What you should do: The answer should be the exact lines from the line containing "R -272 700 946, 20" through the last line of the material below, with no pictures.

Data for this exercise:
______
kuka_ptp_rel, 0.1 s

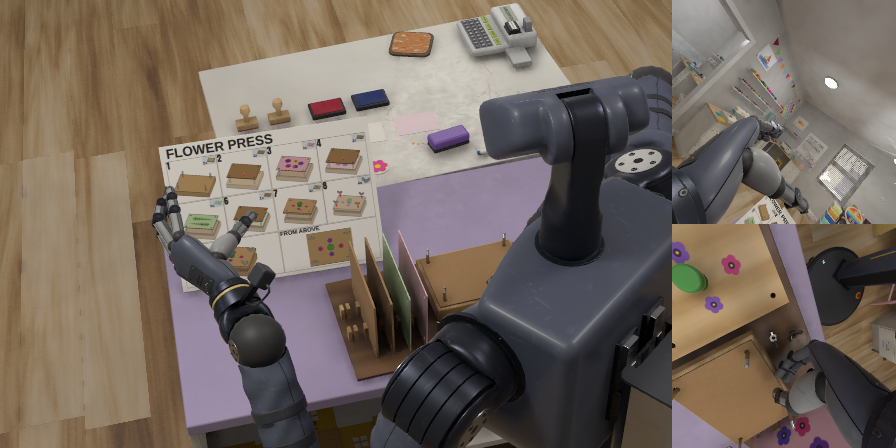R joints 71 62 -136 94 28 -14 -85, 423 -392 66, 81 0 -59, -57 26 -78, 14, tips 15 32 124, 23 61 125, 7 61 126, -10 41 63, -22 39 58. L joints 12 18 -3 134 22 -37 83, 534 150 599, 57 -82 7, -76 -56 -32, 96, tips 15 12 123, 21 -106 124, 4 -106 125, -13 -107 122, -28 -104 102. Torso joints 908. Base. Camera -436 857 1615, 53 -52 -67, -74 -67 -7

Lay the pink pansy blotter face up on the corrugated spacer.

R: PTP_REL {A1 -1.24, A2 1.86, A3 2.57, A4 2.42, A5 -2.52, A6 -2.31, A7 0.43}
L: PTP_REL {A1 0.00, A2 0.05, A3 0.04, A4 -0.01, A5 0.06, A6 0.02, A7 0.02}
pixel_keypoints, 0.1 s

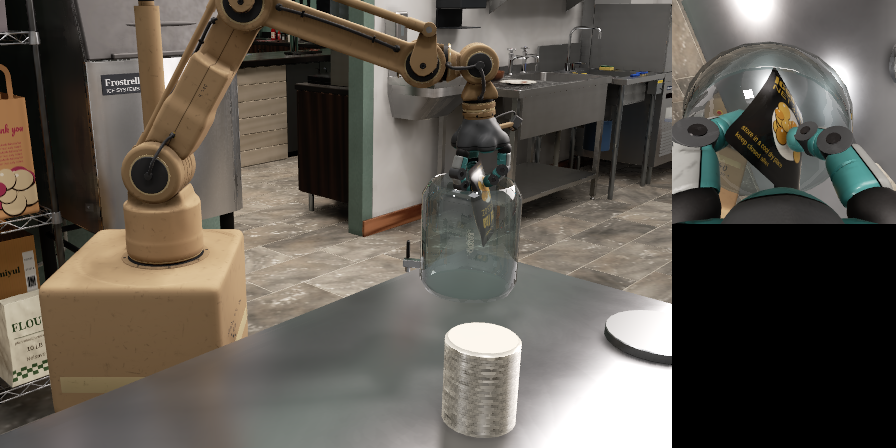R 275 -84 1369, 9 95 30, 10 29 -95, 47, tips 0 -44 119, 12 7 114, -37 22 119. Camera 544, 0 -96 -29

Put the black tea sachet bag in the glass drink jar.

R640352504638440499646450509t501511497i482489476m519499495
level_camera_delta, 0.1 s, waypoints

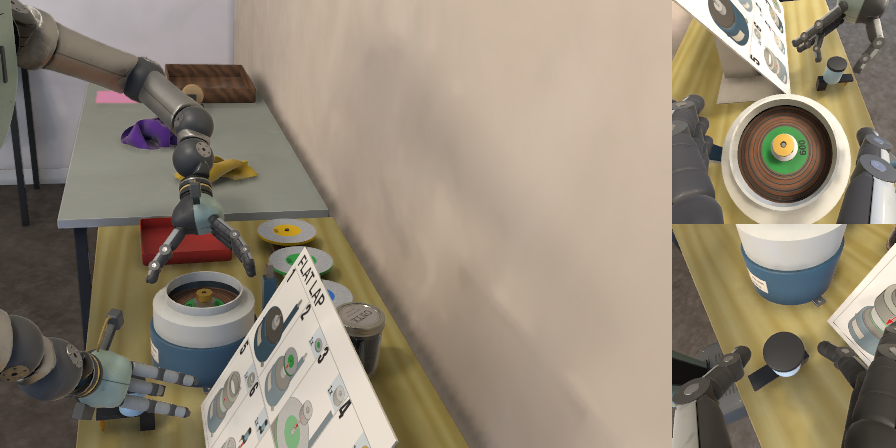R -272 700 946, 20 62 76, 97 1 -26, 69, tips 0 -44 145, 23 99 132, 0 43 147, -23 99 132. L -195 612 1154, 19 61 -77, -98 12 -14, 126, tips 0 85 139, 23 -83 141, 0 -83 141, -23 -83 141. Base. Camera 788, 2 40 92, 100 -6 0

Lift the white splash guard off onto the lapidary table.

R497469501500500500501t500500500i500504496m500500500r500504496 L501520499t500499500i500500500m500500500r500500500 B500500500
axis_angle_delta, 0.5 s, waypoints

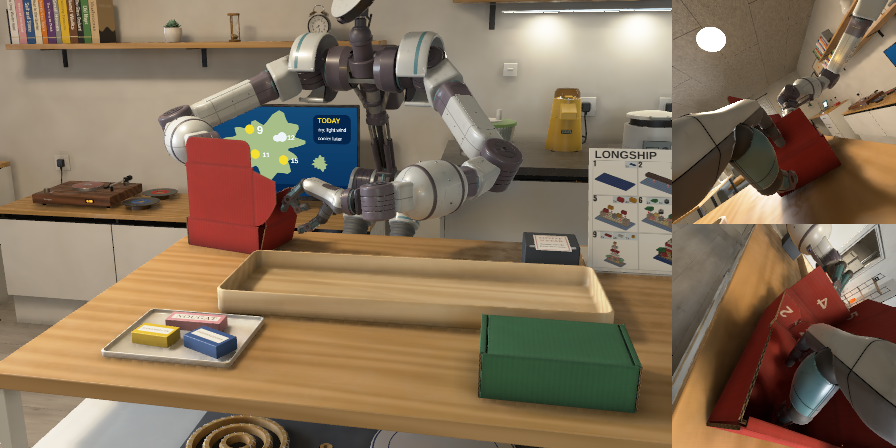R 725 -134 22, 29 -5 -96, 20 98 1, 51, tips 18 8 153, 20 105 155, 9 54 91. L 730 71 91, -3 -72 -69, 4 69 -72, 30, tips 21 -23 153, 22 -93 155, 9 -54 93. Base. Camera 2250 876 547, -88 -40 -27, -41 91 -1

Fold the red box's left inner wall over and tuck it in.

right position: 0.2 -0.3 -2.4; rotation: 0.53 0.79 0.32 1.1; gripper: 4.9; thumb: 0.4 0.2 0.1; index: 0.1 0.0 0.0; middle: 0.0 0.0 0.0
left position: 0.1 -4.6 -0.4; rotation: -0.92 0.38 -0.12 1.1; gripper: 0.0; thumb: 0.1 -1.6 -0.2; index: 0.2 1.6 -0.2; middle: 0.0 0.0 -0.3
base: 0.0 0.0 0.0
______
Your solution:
R -272 700 946, 20 62 76, 97 1 -26, 69, tips 0 -44 145, 23 99 132, 0 43 147, -23 99 132. L -195 612 1154, 19 61 -77, -98 12 -14, 126, tips 0 85 139, 23 -83 141, 0 -83 141, -23 -83 141. Base. Camera 788, 2 40 92, 100 -6 0

Lift the white splash guard off onto the lapidary table.

R497469501500500500501t500500500i500504496m500500500r500504496 L501520499t500499500i500500500m500500500r500500500 B500500500
axis_angle_delta, 0.5 s, waypoints

R 725 -134 22, 29 -5 -96, 20 98 1, 51, tips 18 8 153, 20 105 155, 9 54 91. L 730 71 91, -3 -72 -69, 4 69 -72, 30, tips 21 -23 153, 22 -93 155, 9 -54 93. Base. Camera 2250 876 547, -88 -40 -27, -41 91 -1

Fold the red box's left inner wall over and tuck it in.

right position: 0.2 -0.3 -2.4; rotation: 0.53 0.79 0.32 1.1; gripper: 4.9; thumb: 0.4 0.2 0.1; index: 0.1 0.0 0.0; middle: 0.0 0.0 0.0
left position: 0.1 -4.6 -0.4; rotation: -0.92 0.38 -0.12 1.1; gripper: 0.0; thumb: 0.1 -1.6 -0.2; index: 0.2 1.6 -0.2; middle: 0.0 0.0 -0.3
base: 0.0 0.0 0.0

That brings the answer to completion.